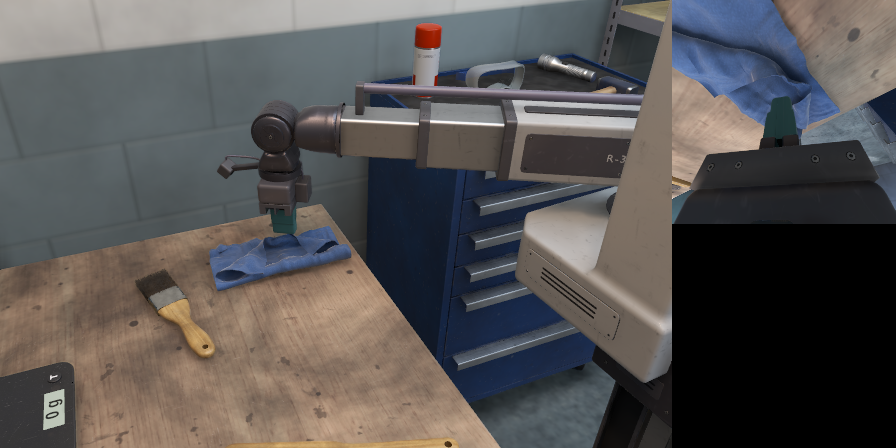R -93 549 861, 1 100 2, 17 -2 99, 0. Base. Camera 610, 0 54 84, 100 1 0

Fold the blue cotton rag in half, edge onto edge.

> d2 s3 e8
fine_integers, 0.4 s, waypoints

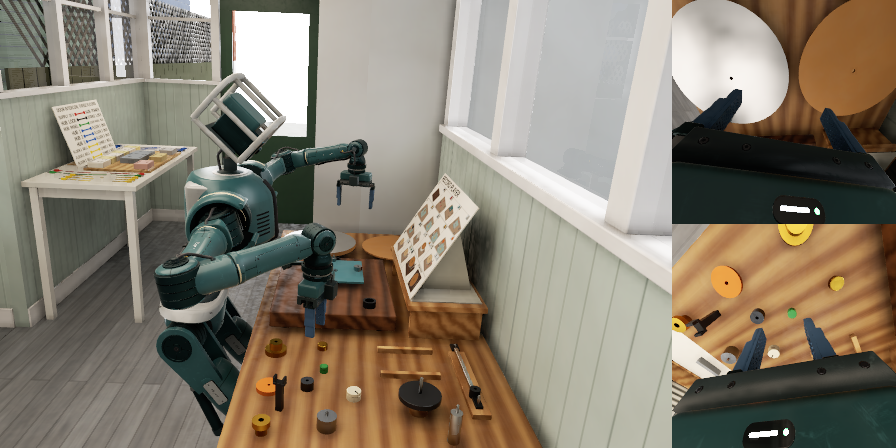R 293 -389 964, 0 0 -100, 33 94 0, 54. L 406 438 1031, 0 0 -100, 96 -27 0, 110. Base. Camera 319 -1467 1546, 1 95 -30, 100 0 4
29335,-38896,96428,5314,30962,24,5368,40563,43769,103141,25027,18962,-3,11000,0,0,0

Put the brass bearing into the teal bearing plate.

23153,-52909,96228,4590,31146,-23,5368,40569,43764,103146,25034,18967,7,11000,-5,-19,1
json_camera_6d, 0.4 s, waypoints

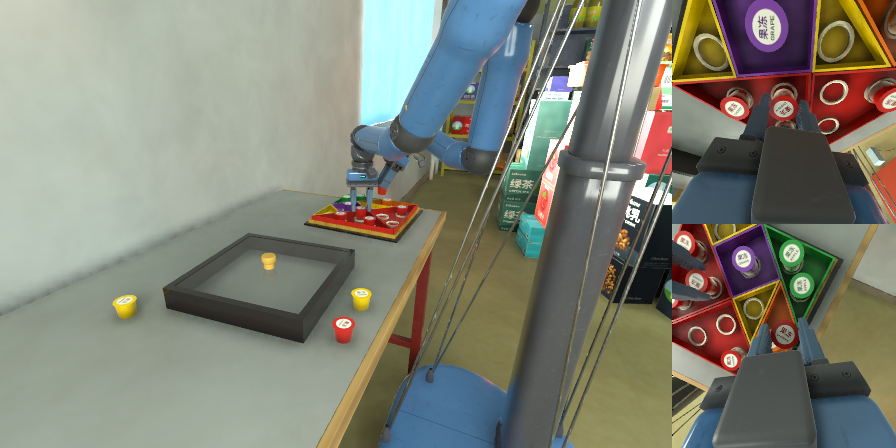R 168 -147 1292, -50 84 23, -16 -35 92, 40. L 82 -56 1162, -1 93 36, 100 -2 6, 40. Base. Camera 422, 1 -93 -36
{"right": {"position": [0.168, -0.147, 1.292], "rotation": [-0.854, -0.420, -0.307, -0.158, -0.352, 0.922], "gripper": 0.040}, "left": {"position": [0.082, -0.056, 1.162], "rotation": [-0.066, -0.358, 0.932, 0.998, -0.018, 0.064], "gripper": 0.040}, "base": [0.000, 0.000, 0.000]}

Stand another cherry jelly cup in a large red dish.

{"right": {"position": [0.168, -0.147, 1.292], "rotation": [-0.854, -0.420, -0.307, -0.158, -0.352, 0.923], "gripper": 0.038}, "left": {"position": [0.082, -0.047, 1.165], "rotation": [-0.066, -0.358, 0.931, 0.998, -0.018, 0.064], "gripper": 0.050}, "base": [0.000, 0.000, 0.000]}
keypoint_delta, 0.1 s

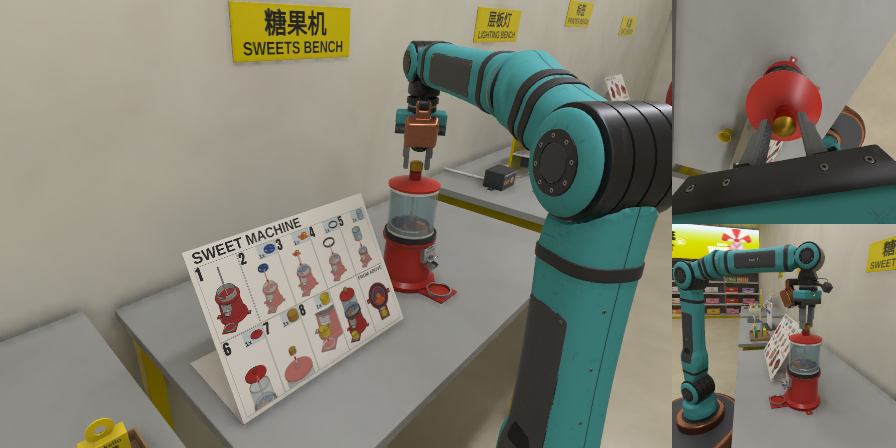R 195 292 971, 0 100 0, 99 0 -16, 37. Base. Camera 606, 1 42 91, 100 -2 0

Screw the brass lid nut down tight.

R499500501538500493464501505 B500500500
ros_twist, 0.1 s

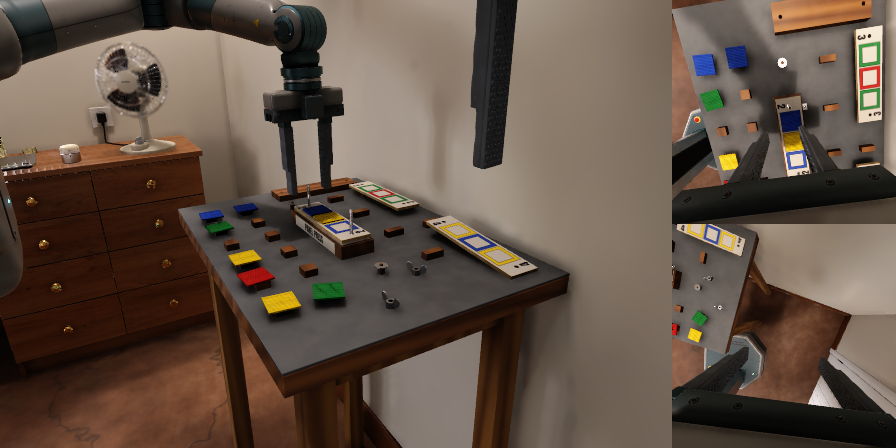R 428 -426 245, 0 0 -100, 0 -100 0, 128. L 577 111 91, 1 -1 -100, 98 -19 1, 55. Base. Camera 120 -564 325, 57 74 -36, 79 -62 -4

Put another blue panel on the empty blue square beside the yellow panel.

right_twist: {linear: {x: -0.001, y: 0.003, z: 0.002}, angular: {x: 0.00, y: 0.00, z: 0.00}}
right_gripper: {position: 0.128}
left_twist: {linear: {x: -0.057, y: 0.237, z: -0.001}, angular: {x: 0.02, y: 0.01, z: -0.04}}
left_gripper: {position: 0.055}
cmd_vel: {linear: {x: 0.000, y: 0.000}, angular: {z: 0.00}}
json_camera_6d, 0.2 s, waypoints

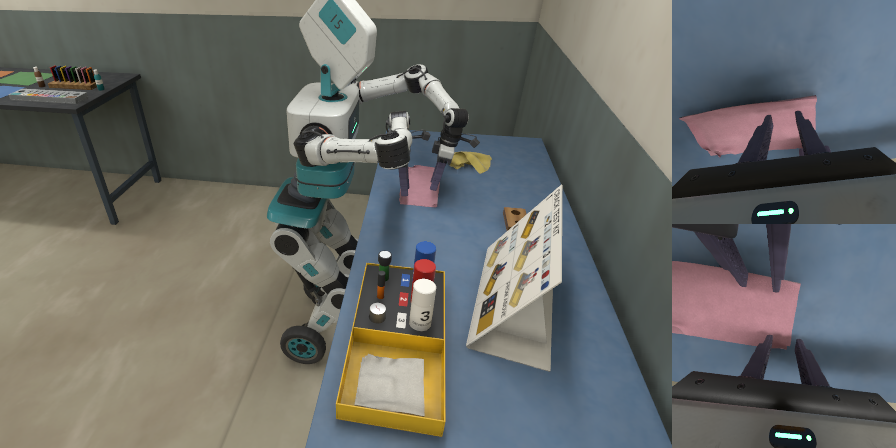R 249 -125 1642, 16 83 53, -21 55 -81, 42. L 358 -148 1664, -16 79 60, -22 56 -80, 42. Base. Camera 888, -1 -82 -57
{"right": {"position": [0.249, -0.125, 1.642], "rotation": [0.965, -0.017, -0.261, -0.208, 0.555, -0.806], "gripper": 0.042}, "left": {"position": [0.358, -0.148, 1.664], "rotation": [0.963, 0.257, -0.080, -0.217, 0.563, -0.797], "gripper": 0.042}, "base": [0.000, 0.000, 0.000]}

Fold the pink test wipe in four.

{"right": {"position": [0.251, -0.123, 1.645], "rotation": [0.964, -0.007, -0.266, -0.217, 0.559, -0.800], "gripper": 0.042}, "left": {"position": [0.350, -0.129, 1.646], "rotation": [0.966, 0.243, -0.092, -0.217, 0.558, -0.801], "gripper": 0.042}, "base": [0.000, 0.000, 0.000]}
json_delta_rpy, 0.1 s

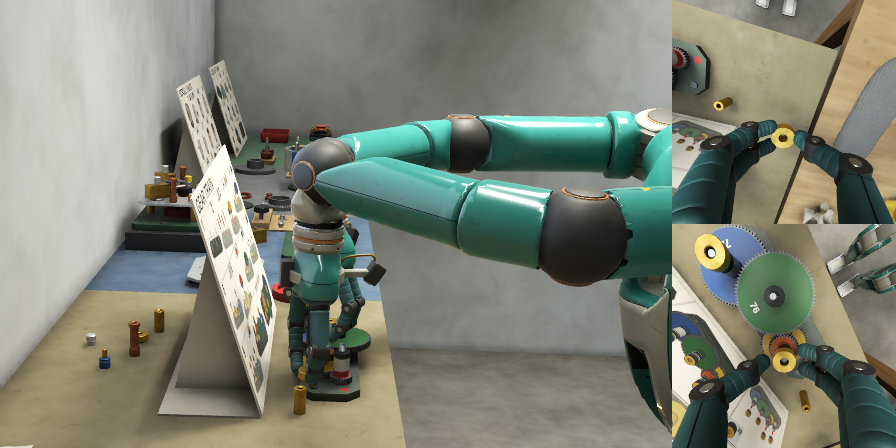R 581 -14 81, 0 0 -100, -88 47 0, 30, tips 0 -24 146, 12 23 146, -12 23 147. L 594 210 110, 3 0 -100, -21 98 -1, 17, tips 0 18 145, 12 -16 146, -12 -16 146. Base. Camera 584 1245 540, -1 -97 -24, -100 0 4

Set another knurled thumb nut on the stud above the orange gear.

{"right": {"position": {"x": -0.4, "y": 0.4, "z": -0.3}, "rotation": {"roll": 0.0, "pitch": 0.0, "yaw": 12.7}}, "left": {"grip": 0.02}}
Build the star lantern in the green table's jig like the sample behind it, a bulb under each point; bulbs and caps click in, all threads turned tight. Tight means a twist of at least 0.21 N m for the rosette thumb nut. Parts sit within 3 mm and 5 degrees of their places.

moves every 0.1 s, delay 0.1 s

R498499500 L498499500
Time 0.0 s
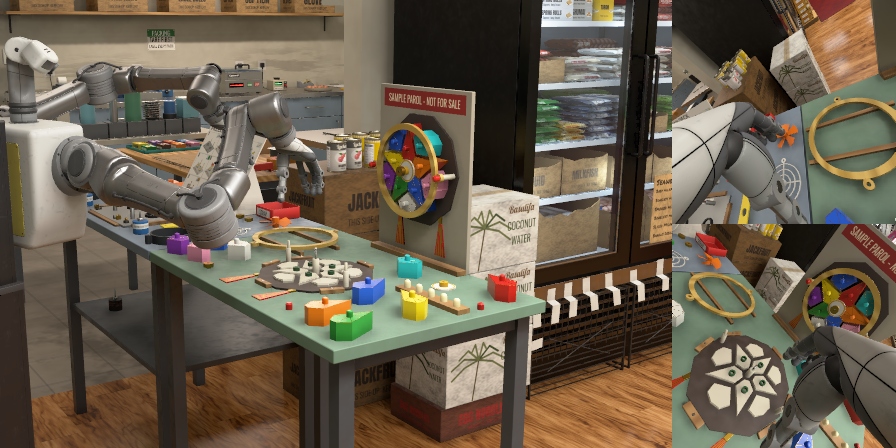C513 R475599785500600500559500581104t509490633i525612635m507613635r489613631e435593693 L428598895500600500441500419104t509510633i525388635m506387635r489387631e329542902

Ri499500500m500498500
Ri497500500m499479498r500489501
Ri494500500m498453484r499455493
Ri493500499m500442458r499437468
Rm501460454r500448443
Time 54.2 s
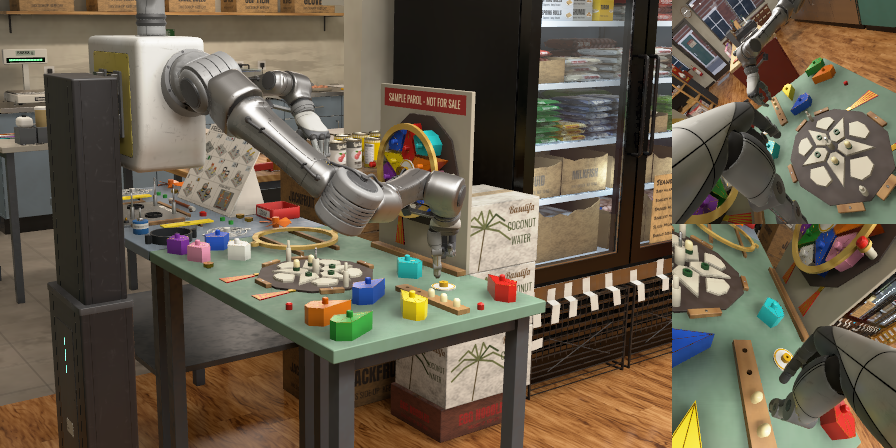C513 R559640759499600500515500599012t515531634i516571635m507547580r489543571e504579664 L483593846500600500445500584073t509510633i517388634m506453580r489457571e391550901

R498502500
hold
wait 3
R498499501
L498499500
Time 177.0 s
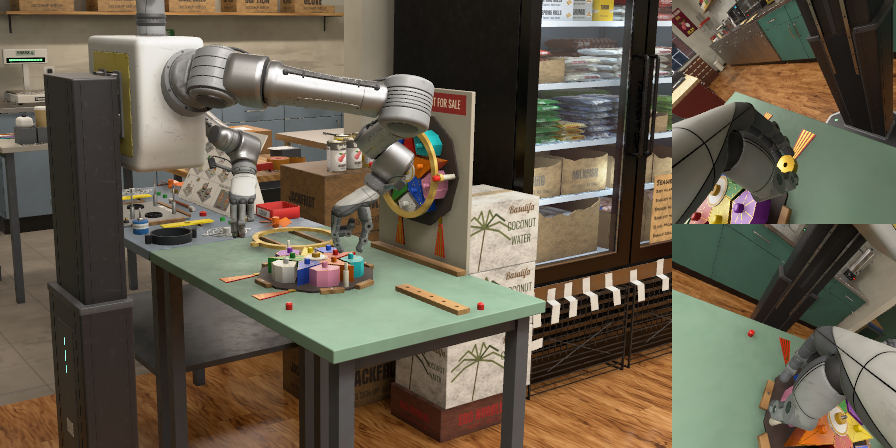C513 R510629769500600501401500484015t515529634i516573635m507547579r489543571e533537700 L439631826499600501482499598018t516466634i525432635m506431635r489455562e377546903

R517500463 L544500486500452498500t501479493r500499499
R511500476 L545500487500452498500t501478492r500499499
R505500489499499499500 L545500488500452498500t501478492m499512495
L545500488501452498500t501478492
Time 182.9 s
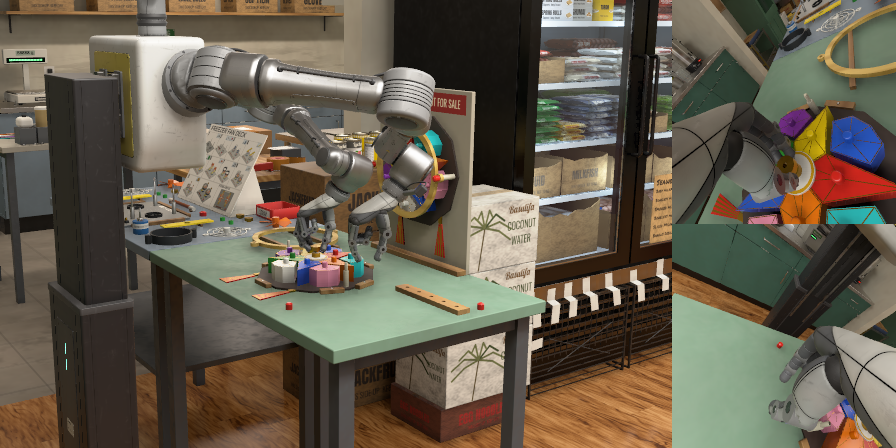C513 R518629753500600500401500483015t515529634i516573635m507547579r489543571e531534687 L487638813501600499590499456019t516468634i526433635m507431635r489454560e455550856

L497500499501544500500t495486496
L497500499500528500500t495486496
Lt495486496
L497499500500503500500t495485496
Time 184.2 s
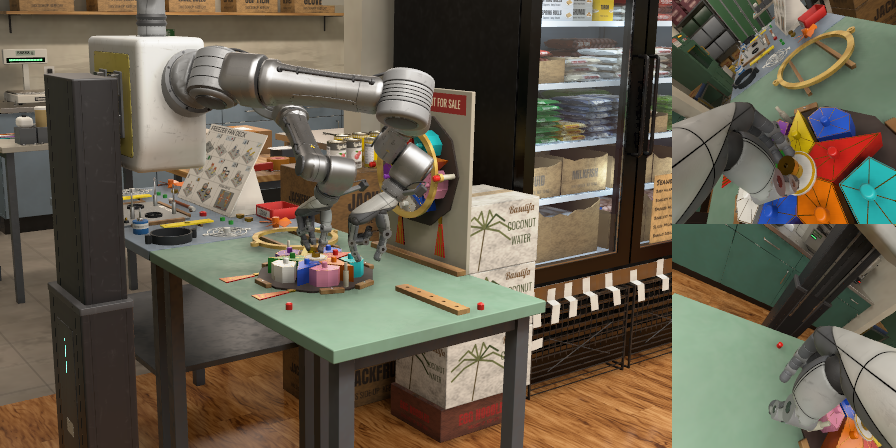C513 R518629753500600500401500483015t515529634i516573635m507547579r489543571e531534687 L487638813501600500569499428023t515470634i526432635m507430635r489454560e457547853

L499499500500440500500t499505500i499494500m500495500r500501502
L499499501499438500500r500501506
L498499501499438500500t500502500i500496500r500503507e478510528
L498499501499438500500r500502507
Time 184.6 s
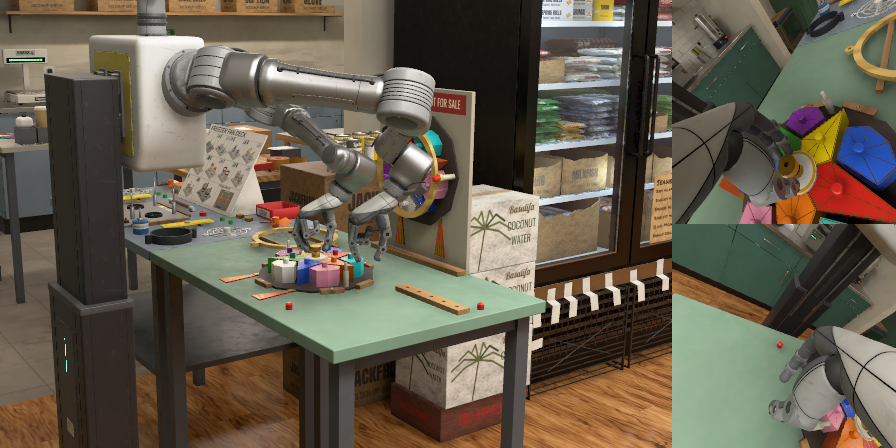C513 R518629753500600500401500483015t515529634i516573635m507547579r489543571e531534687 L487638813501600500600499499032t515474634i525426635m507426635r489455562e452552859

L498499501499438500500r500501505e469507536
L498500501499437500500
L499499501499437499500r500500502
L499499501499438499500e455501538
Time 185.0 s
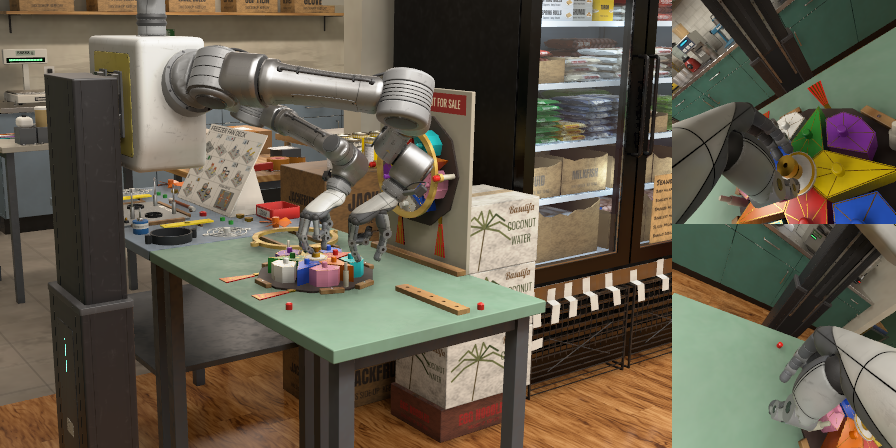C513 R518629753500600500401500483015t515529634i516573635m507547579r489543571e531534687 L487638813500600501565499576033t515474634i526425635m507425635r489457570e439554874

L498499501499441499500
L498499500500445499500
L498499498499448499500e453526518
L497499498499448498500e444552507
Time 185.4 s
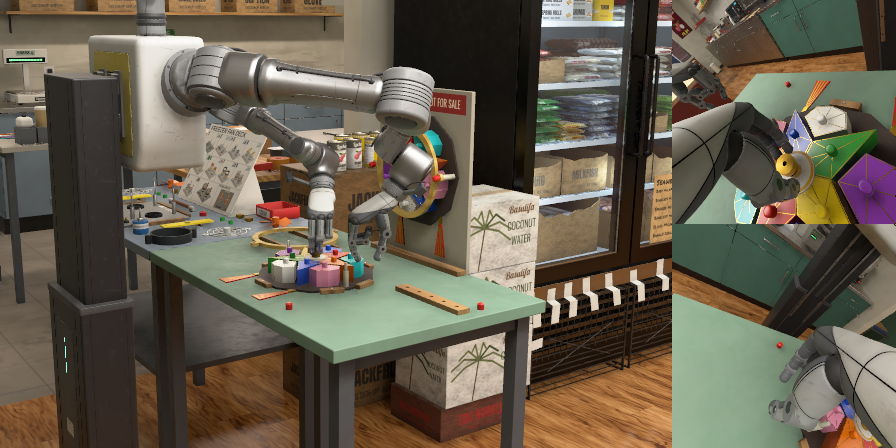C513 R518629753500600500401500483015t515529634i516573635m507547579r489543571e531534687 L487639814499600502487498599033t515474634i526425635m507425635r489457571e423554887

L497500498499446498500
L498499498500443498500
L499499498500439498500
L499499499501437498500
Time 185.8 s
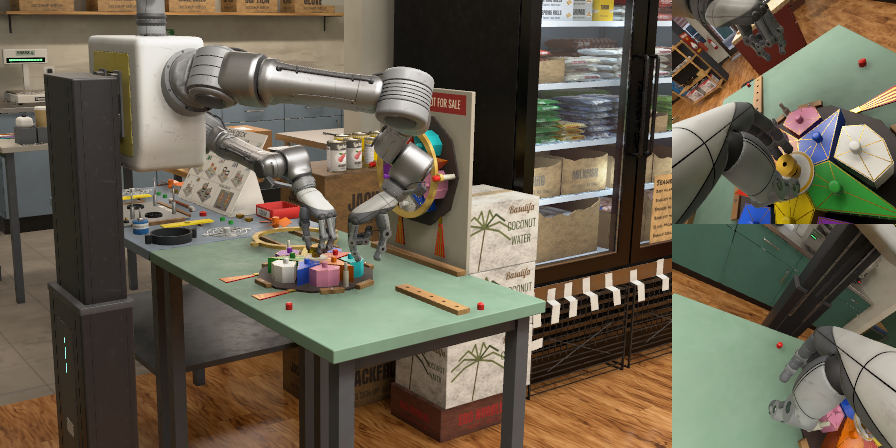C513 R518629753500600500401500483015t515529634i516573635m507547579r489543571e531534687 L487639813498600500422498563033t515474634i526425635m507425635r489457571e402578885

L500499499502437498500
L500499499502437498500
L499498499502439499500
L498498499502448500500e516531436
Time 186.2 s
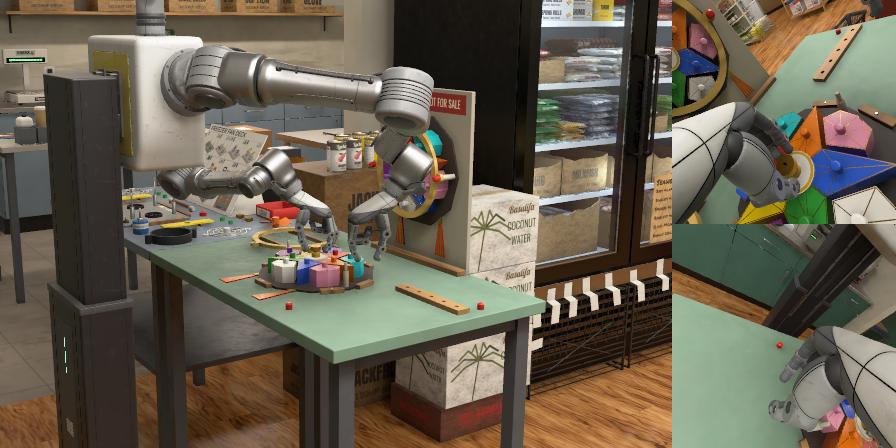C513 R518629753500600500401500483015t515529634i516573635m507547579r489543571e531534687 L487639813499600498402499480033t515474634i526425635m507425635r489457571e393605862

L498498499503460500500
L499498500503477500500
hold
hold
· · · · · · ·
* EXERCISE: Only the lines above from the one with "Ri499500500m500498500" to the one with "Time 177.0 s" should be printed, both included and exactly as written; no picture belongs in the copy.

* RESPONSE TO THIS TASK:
Ri499500500m500498500
Ri497500500m499479498r500489501
Ri494500500m498453484r499455493
Ri493500499m500442458r499437468
Rm501460454r500448443
Time 54.2 s
C513 R559640759499600500515500599012t515531634i516571635m507547580r489543571e504579664 L483593846500600500445500584073t509510633i517388634m506453580r489457571e391550901

R498502500
hold
wait 3
R498499501
L498499500
Time 177.0 s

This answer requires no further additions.